To analyze the effect of FGF-21 on the endothelial cells in the experimental rat, H&E staining was used to observe alteration in the endothelial cells. It was found that FGF-21 treatment markedly altered the ultrastructure of the endothelial cells in the aorta in the rats with atherosclerosis, compared with the rats administered with PBS or atorvastatin (Fig. 2A). In addition, the formation of neointima was analyzed in the carotid arteries of rats with atherosclerosis. The results revealed that FGF-21 significantly improved neointimal formation, and that the neointimal formation was higher, compared with that in either the PBS or atorvastatin-treated groups. (Fig. 2B and C). The present study also examined the effects of FGF-21 on endothelial-dependent relaxation in the experimental rats to confirm the improvement of vessel function. As shown in Fig. 2D, the results revealed that endothelial-dependent relaxation was increased in the injured carotid arteries of the rats with atherosclerosis. Taken together, the therapeutic effects of FGF-21 provided an advantage in the treatment of rats with atherosclerosis.

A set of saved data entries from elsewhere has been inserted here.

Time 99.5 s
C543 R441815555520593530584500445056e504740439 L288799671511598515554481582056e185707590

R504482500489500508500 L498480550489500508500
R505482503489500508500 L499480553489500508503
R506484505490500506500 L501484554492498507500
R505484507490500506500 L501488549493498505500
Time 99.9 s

In order to identify the beneficial effects of FGF-21 on blood vessels, histopathologal changes were detected using H&E and immunohistochemical staining in the rat model of atherosclerosis. The data showed that the unit area of atherosclerotic plaques was significantly lower, compared with the model and atorvastatin groups (Fig. 3A). The blood velocity increased following FGF-21 treatment (Fig. 3B) and, as shown in Fig. 3C, adipocytes were decreased following FGF-21 treatment. There were marked pathological changes to the normal functioning in the aortas of the rats with atherosclerosis following FGF-21 treatment, compared with PBS and atorvastatin (Fig. 3D). Taken together, these findings suggested that FGF-21 treatment led to a visible decrease in pathological changes, including the vessel walls and atherosclerotic plaques, in rats with atherosclerosis.

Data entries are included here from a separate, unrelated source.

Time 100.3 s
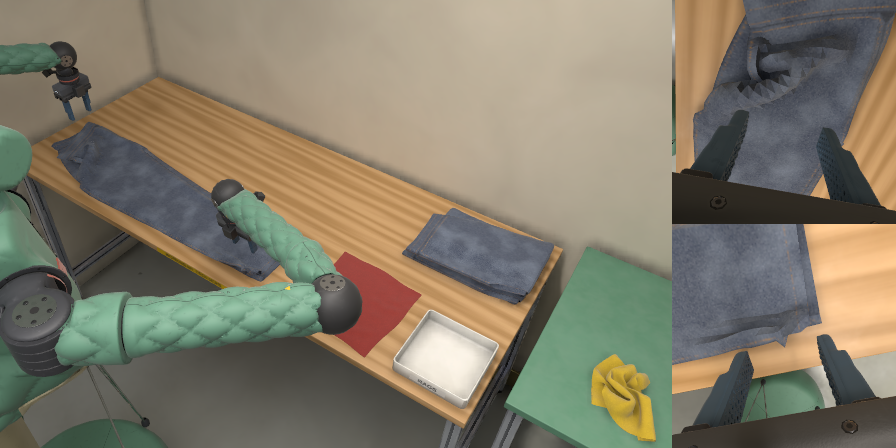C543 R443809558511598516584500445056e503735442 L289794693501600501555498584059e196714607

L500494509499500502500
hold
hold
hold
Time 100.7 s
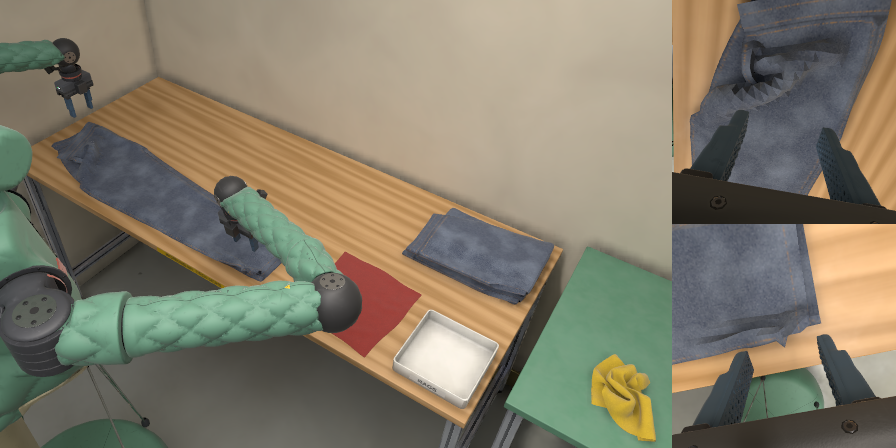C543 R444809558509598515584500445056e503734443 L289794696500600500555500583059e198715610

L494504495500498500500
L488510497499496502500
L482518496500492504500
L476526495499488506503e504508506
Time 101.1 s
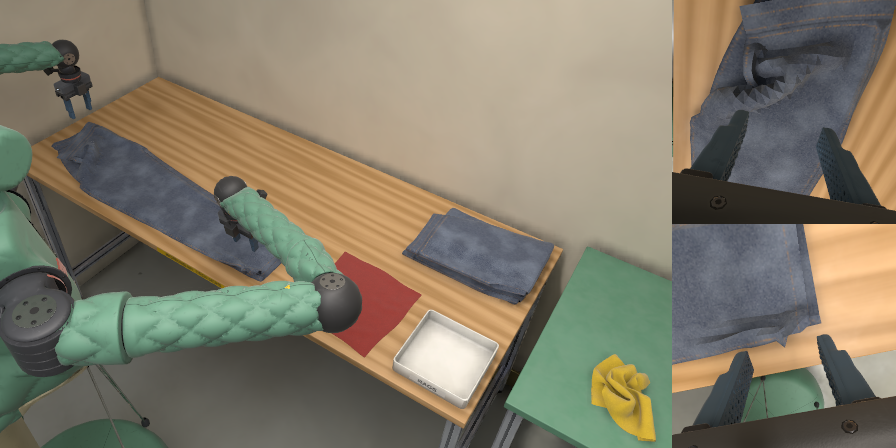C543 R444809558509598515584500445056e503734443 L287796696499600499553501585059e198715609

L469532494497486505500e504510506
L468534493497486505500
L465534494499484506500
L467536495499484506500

NF-κB is a crucial regulator in inflammatory responses, which controls the expression of several genes involved in atherogenesis (28). In the present study, the associations between FGF-21 and the NF-κB signaling pathway were analyzed in rats with atherosclerosis. It was observed that FGF-21 inhibited the nuclear import of activated NF-κB (p65) in the vascular endothelial cells of the experimental rats (Fig. 4A). The data indicated that FGF-21 inhibited the activation of NF-κB in vascular cells isolated from rats with atherosclerosis (Fig. 4B). In addition, it was found that FGF-21 treatment decreased the expression levels of anti-inflammatory genes involved in the NF-κB signaling pathway, including Ccl2, Ccl5, Icam1 and TNFα, determined using RT-qPCR analysis (Fig. 4C). The potential benefits of FGF-21 were also examined, which revealed marked NF-κB inactivation in the FGF-21-treated rats (Fig. 4D). Taken together, it was concluded that FGF-21 improved atherosclerosis via the NF-κB signaling pathway.

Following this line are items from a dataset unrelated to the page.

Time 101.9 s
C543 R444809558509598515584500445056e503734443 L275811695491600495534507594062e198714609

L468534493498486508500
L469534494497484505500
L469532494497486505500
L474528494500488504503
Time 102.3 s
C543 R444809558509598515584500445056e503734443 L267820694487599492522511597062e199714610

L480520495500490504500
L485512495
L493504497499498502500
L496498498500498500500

Further confirming the effects of FGF-21 treatment on rats with atherosclerosis, the data obtained showed that lesion size was reduced by FGF-21 treatment, in addition to a significant decrease in the number of macrophages within the atherosclerotic plaques (Fig. 5A). Regression analysis revealed a correlation of macrophage content with lesion area (r=0.724; P=0.0042) and NF-κB staining (r=0.746; P=0.0031) in the experimental model, indicating a higher inflammatory component in larger lesions. It was also observed that pro-inflammatory M1 and anti-inflammatory M2 were increased in the plaques of the FGF-21-treated rats (Fig. 5B). The results of immunofluorescence demonstrated a higher relative collagen and vascular smooth muscle cell (VSMC) content in the aortic lesions of the FGF-21-treated rats, compared with the PBS and atorvastatin groups (Fig. 5C). Furthermore, superoxide generation in the aortic root region of the experimental animals was analyzed using DHE staining. As demonstrated in Fig. 5D, FGF-21 treatment reduced the number of DHE-labeled nuclei in the plaques, suggesting that FGF-21 treatment inhibited oxidative stress through the NF-κB signaling pathway. Taken together, these data suggested that FGF-21 mediated inflammation and oxidative stress through the NF-κB signaling pathway in rats with atherosclerosis, which may be a potential drug candidate for the treatment of atherosclerosis.